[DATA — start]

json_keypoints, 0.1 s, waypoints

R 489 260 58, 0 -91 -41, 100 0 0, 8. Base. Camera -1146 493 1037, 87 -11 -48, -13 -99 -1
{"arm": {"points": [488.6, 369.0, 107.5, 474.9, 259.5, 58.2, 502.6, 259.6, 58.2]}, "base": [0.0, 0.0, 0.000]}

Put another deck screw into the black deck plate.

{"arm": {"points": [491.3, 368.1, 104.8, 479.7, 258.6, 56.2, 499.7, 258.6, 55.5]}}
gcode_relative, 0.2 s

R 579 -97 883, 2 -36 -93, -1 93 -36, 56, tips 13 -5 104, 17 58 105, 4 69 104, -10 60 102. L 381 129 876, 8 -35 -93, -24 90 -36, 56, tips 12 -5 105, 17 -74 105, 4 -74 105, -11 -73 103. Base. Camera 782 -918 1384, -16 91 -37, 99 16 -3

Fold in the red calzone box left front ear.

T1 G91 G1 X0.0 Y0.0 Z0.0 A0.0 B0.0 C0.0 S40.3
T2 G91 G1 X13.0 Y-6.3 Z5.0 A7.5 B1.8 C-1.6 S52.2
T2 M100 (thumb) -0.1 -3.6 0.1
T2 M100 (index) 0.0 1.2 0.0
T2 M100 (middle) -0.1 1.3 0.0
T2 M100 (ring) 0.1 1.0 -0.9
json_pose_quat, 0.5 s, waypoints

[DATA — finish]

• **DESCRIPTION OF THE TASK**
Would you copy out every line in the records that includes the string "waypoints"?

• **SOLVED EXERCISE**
json_keypoints, 0.1 s, waypoints
json_pose_quat, 0.5 s, waypoints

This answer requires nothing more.